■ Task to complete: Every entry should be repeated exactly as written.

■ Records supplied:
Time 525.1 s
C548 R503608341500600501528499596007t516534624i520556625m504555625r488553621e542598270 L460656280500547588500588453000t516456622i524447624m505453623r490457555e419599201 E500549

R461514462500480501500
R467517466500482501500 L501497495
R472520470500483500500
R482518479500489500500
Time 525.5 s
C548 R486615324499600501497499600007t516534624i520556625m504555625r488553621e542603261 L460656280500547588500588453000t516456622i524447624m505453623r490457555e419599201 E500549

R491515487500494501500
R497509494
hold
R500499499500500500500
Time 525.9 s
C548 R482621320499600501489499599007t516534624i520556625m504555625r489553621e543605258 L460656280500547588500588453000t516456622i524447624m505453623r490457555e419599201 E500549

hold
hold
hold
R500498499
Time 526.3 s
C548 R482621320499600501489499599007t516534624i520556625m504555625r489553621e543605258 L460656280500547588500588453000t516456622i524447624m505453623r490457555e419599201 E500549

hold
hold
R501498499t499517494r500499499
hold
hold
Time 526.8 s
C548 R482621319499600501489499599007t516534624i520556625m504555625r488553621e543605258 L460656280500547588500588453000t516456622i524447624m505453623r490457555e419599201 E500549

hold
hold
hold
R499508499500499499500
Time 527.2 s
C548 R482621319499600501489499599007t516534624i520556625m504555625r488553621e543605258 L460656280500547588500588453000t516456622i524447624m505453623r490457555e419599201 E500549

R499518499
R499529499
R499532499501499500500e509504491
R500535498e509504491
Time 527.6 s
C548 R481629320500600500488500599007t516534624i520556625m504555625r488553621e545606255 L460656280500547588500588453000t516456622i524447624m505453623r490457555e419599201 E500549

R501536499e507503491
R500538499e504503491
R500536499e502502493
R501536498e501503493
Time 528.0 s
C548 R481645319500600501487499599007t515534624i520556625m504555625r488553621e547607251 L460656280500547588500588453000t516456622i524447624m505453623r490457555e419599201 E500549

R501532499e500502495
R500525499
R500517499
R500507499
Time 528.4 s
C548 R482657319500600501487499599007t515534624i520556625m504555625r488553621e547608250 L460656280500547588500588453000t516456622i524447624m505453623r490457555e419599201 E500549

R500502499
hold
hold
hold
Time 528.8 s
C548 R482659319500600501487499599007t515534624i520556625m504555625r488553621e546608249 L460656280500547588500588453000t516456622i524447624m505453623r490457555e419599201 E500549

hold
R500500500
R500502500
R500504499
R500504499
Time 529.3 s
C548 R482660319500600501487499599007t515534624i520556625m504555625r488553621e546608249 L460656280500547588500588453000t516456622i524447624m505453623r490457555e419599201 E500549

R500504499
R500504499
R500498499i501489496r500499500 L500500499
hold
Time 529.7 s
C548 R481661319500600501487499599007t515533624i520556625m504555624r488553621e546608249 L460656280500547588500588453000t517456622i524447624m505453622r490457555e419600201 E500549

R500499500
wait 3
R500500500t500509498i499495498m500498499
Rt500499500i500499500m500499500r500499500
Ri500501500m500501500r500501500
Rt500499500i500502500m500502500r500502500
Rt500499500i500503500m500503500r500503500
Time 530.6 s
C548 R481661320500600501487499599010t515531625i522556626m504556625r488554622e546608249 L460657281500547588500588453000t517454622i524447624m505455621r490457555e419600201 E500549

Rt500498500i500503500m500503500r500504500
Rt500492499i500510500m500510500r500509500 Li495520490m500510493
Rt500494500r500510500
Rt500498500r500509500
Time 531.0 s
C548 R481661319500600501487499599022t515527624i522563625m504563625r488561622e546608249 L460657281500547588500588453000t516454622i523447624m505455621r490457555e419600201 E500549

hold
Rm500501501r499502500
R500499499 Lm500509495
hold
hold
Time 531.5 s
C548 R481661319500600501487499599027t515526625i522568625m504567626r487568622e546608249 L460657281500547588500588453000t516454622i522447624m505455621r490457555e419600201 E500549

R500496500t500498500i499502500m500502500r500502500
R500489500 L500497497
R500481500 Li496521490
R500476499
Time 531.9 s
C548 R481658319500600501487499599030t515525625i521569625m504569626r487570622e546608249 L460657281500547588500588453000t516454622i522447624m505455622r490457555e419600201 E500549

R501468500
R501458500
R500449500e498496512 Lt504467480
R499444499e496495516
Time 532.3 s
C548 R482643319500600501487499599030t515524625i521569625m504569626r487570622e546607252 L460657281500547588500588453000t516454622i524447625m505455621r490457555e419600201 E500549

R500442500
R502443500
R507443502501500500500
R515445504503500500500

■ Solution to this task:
Time 525.1 s
C548 R503608341500600501528499596007t516534624i520556625m504555625r488553621e542598270 L460656280500547588500588453000t516456622i524447624m505453623r490457555e419599201 E500549

R461514462500480501500
R467517466500482501500 L501497495
R472520470500483500500
R482518479500489500500
Time 525.5 s
C548 R486615324499600501497499600007t516534624i520556625m504555625r488553621e542603261 L460656280500547588500588453000t516456622i524447624m505453623r490457555e419599201 E500549

R491515487500494501500
R497509494
hold
R500499499500500500500
Time 525.9 s
C548 R482621320499600501489499599007t516534624i520556625m504555625r489553621e543605258 L460656280500547588500588453000t516456622i524447624m505453623r490457555e419599201 E500549

hold
hold
hold
R500498499
Time 526.3 s
C548 R482621320499600501489499599007t516534624i520556625m504555625r489553621e543605258 L460656280500547588500588453000t516456622i524447624m505453623r490457555e419599201 E500549

hold
hold
R501498499t499517494r500499499
hold
hold
Time 526.8 s
C548 R482621319499600501489499599007t516534624i520556625m504555625r488553621e543605258 L460656280500547588500588453000t516456622i524447624m505453623r490457555e419599201 E500549

hold
hold
hold
R499508499500499499500
Time 527.2 s
C548 R482621319499600501489499599007t516534624i520556625m504555625r488553621e543605258 L460656280500547588500588453000t516456622i524447624m505453623r490457555e419599201 E500549

R499518499
R499529499
R499532499501499500500e509504491
R500535498e509504491
Time 527.6 s
C548 R481629320500600500488500599007t516534624i520556625m504555625r488553621e545606255 L460656280500547588500588453000t516456622i524447624m505453623r490457555e419599201 E500549

R501536499e507503491
R500538499e504503491
R500536499e502502493
R501536498e501503493
Time 528.0 s
C548 R481645319500600501487499599007t515534624i520556625m504555625r488553621e547607251 L460656280500547588500588453000t516456622i524447624m505453623r490457555e419599201 E500549

R501532499e500502495
R500525499
R500517499
R500507499
Time 528.4 s
C548 R482657319500600501487499599007t515534624i520556625m504555625r488553621e547608250 L460656280500547588500588453000t516456622i524447624m505453623r490457555e419599201 E500549

R500502499
hold
hold
hold
Time 528.8 s
C548 R482659319500600501487499599007t515534624i520556625m504555625r488553621e546608249 L460656280500547588500588453000t516456622i524447624m505453623r490457555e419599201 E500549

hold
R500500500
R500502500
R500504499
R500504499
Time 529.3 s
C548 R482660319500600501487499599007t515534624i520556625m504555625r488553621e546608249 L460656280500547588500588453000t516456622i524447624m505453623r490457555e419599201 E500549

R500504499
R500504499
R500498499i501489496r500499500 L500500499
hold
Time 529.7 s
C548 R481661319500600501487499599007t515533624i520556625m504555624r488553621e546608249 L460656280500547588500588453000t517456622i524447624m505453622r490457555e419600201 E500549

R500499500
wait 3
R500500500t500509498i499495498m500498499
Rt500499500i500499500m500499500r500499500
Ri500501500m500501500r500501500
Rt500499500i500502500m500502500r500502500
Rt500499500i500503500m500503500r500503500
Time 530.6 s
C548 R481661320500600501487499599010t515531625i522556626m504556625r488554622e546608249 L460657281500547588500588453000t517454622i524447624m505455621r490457555e419600201 E500549

Rt500498500i500503500m500503500r500504500
Rt500492499i500510500m500510500r500509500 Li495520490m500510493
Rt500494500r500510500
Rt500498500r500509500
Time 531.0 s
C548 R481661319500600501487499599022t515527624i522563625m504563625r488561622e546608249 L460657281500547588500588453000t516454622i523447624m505455621r490457555e419600201 E500549

hold
Rm500501501r499502500
R500499499 Lm500509495
hold
hold
Time 531.5 s
C548 R481661319500600501487499599027t515526625i522568625m504567626r487568622e546608249 L460657281500547588500588453000t516454622i522447624m505455621r490457555e419600201 E500549

R500496500t500498500i499502500m500502500r500502500
R500489500 L500497497
R500481500 Li496521490
R500476499
Time 531.9 s
C548 R481658319500600501487499599030t515525625i521569625m504569626r487570622e546608249 L460657281500547588500588453000t516454622i522447624m505455622r490457555e419600201 E500549

R501468500
R501458500
R500449500e498496512 Lt504467480
R499444499e496495516
Time 532.3 s
C548 R482643319500600501487499599030t515524625i521569625m504569626r487570622e546607252 L460657281500547588500588453000t516454622i524447625m505455621r490457555e419600201 E500549

R500442500
R502443500
R507443502501500500500
R515445504503500500500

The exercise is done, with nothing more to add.